NOAA: Sandy-Like Flooding Now Twice As Likely Due to Climate Change

NOAA: Sandy-Like Flooding Now Twice As Likely Due to Climate Change
SEASIDE HEIGHTS, NJ - FEBRUARY 19: The Star Jet roller coaster remains in the water after the Casion Pier it sat on collapsed from the forces of Superstorm Sandy, February 19, 2013 in Seaside Heights, New Jersey. Governor Chris Christie has estimated that damage in New Jersey caused by Superstorm Sandy could reach $37 billion. (Photo by Mark Wilson/Getty Images)
SEASIDE HEIGHTS, NJ - FEBRUARY 19: The Star Jet roller coaster remains in the water after the Casion Pier it sat on collapsed from the forces of Superstorm Sandy, February 19, 2013 in Seaside Heights, New Jersey. Governor Chris Christie has estimated that damage in New Jersey caused by Superstorm Sandy could reach $37 billion. (Photo by Mark Wilson/Getty Images)
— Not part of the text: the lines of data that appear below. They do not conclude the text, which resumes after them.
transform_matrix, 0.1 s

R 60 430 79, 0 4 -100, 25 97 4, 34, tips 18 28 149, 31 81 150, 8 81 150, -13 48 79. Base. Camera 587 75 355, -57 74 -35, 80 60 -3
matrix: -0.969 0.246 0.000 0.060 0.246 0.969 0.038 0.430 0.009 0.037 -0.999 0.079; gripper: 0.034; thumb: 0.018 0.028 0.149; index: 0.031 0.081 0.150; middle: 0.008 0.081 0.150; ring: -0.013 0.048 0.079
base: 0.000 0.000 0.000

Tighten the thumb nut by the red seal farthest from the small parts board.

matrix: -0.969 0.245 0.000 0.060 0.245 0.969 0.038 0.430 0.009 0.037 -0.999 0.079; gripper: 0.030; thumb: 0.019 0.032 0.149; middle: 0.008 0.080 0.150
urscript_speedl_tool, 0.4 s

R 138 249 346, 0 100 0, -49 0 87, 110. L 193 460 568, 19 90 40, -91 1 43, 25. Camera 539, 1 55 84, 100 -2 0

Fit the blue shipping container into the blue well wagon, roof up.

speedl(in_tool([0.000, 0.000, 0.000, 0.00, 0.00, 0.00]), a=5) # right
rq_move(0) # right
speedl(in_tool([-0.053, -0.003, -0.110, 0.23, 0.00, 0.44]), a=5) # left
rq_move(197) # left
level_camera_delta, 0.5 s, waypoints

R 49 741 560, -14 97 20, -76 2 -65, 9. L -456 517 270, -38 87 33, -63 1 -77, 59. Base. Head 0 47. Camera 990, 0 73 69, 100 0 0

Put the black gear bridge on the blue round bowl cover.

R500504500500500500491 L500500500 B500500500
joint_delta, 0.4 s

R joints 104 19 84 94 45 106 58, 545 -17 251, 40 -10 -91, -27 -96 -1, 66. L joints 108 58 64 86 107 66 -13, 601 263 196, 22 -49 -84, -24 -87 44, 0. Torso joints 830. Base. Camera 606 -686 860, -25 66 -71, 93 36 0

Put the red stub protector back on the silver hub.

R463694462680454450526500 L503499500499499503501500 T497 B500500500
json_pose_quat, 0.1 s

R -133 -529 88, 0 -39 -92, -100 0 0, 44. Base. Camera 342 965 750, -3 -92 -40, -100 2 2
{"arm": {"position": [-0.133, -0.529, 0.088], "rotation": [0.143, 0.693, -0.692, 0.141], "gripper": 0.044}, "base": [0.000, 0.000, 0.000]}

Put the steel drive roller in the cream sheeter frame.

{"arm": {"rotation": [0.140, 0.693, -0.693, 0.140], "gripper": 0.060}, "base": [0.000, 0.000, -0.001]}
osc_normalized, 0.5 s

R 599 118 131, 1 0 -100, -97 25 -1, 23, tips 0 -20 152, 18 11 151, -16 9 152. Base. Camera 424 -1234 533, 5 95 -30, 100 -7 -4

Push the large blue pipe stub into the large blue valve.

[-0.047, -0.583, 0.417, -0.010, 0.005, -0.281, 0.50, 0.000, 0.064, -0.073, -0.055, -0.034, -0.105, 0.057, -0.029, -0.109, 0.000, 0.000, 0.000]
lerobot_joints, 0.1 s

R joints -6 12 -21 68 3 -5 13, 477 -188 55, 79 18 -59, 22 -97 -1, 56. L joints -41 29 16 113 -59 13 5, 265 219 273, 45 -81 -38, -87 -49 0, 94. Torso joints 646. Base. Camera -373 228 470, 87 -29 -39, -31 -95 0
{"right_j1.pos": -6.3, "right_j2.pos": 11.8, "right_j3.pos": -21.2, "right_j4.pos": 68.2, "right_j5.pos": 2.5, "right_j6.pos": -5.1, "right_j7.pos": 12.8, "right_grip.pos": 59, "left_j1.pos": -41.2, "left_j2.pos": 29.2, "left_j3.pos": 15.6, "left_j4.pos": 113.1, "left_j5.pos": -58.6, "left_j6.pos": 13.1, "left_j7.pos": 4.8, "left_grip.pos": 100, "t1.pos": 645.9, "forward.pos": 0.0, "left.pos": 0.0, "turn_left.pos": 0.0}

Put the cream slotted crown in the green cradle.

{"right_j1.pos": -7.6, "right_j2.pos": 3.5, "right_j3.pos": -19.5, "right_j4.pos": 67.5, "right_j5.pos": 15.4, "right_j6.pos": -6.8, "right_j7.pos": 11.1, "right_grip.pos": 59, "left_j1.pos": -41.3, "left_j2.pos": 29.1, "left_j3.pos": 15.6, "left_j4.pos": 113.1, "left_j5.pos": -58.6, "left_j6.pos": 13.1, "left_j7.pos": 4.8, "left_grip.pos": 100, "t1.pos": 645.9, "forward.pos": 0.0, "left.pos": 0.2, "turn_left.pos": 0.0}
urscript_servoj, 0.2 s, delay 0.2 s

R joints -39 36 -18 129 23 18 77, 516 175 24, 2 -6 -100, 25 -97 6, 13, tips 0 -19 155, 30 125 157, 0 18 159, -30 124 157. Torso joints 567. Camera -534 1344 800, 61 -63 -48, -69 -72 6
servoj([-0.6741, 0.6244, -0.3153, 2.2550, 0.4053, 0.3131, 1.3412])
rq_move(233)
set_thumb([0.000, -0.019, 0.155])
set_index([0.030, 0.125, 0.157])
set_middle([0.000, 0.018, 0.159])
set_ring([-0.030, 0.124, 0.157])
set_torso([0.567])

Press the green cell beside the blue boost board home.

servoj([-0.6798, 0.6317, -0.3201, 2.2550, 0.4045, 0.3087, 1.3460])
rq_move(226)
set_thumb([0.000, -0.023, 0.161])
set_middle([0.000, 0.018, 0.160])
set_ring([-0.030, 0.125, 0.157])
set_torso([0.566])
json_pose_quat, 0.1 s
WASHINGTON -- A new analysis released Thursday of 12 extreme weather events in 2012 found "compelling evidence that human-caused change was a factor contributing to the event" in at least half of them, according to Thomas Karl, director of the Climatic Data Center at the National Oceanic and Atmospheric Administration.

The paper, which was published in the Bulletin of the American Meteorological Society, pulls together 19 studies on 12 separate weather events in the U.S. and around the world in 2012. Researchers looked at how climate change affected the amount of flooding that occurred due to Hurricane Sandy. They found that sea-level rise caused by climate change has nearly doubled the probability of flooding like that storm caused in many areas of the East Coast, when compared to the chance of such an event in 1950.

Heat waves and some heavy rainfall were also among the weather events that could be linked to climate change, according to the paper. Heat waves like those experienced in the spring and summer of 2012 are four times more likely to occur now because of climate change. And while there are other factors, like natural variability in climate, that can cause higher temperatures, a third of responsibility for the high temperatures the eastern U.S. saw in March and May 2012 were because of climate change, the paper found.

William Sweet, a sea level oceanographer with NOAA's Center for Operational Oceanographic Products and Services, noted that an event like Sandy is still relatively rare. For example, the storm caused a record 8-foot storm surge in Sandy Hook, New Jersey. In 1950, one could have expected to see that kind of surge only once every 435 years. But due to climate change, you could expect to see that every 295 years, Sweet said.

Perhaps even more importantly, climate-fueled sea-level rise, coupled with natural land subsidence, will mean that even a smaller, weaker storm can now cause more damage. "A very small amount of surge then is required to flood to the same levels observed during Sandy," Sweet said.

Other events studied in the paper could not be directly linked to climate change -- including droughts in the Midwest last summer and heavy rains recorded in the United Kingdom, northern China, and southwestern Japan. Those, the paper found, were the result of standard variability.

The report clearly states that that it remains a "challenging science" to attribute any specific extreme weather event to climate change. And even when an event can be linked to climate change, it is always a confluence of factors -- including natural variations in weather and climate -- that determine the overall severity and impact of the weather.

"It's difficult to say that all extremes are becoming worse," said Thomas Peterson, principal scientist in NOAA's National Climatic Data Center. But the report furthers the science finding that at least some extreme weather events are being affected by climate change.